What I'm trying to describe is a kind of fragmentation which isn't obvious.  I have no different names, ages or identities, just shut-down aspects of myself, in which other parts of the programme aren't available.

Does this ring any bells with anyone else?

Fightsong

Fragmentation?  yes. that rings true,  i hear you. Apparently recognizing the fragmentation is happening is a first step towards reintegration.

woodsgnome

#2
It seems that dissociation is many layered. Then again isn't this whole nightmare with cptsd?

Here's what I've learned, but will probably forget. It most recently happened during therapy when I half-apologized to the T by remarking something akin to "sorry, I seem to have been dissociating again."

She agreed with one caveat--"It's not wrong to dissociate; it's a natural reaction for someone who's been traumatized." So yes, that brought me back a bit, but it also made me realize how often I take dissociation a step beyond and lay a guilt trip on top. This stuff can then spiral into more bouts of self-blame: I'll never make it, I've failed, I'm stupid, etc.
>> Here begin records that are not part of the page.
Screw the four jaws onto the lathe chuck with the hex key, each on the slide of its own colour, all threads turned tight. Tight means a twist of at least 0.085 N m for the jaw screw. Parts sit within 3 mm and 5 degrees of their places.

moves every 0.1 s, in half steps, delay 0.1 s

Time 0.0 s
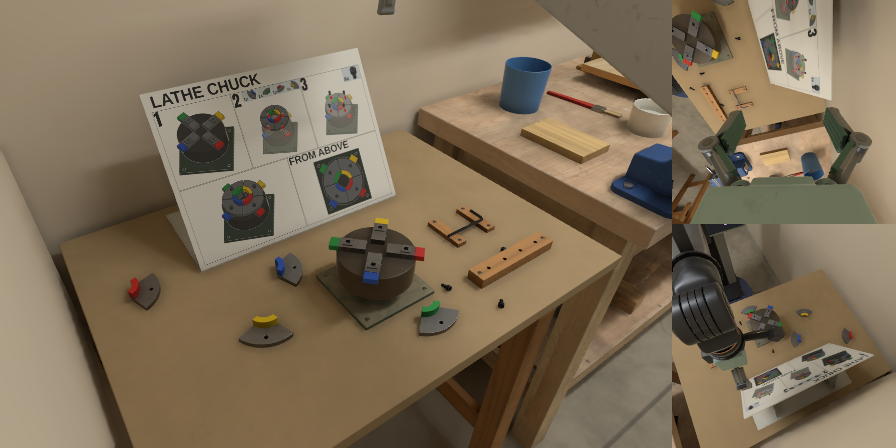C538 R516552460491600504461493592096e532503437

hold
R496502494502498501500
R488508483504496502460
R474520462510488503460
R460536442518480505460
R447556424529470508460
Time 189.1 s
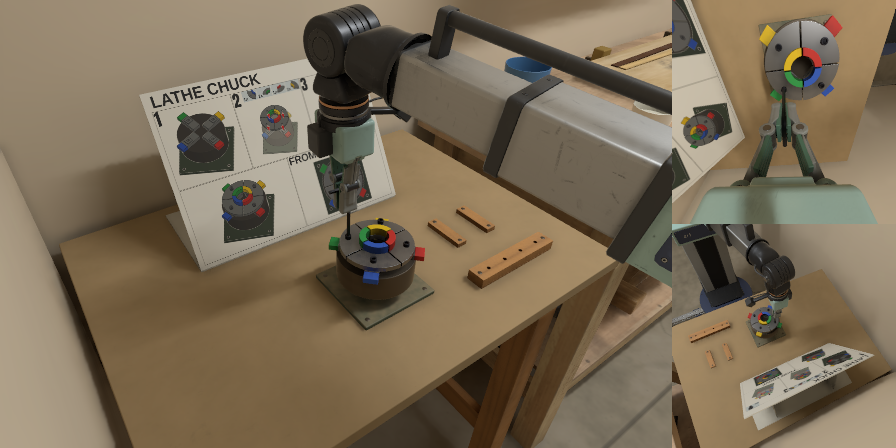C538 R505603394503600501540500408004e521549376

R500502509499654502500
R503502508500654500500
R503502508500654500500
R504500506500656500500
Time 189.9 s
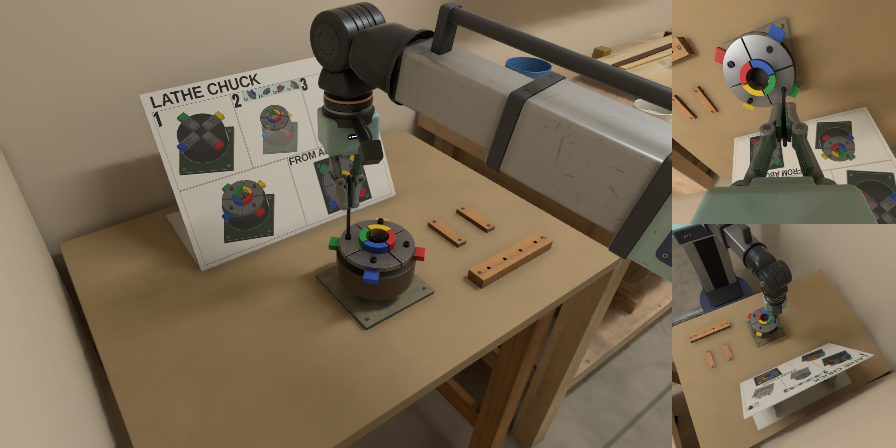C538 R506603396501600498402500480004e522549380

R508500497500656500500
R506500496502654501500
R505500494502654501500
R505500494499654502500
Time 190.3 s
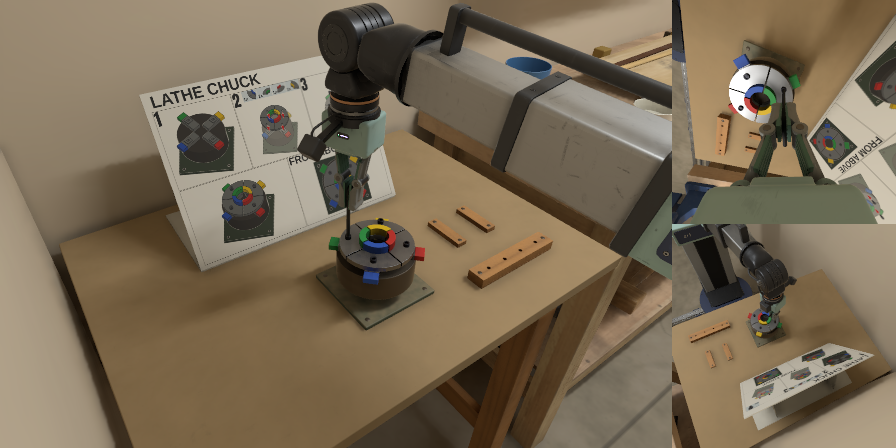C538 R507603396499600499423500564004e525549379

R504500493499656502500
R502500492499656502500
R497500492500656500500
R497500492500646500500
So while dissociation happens and can seem like a roadblock, it's also an alright part of the process. It's just as important to accept its presence and go from there; and once past it, add in layers of self-compassion/forgiveness instead of harsh judgement, guilt and shame.

Minus the guilt...I'm left with wonder, which I can handle better (as in wonder-full). And while I used to be scared of how easily and often I'd dissociate, I can still experience it, wonder about it, but not shame myself about having succumbed to it in a natural way. I probably still dissociate more than I'd prefer; but accepting its natural presence better has helped me to put dissociation in a new light.

Just my take on what has been a squishy topic in my journey.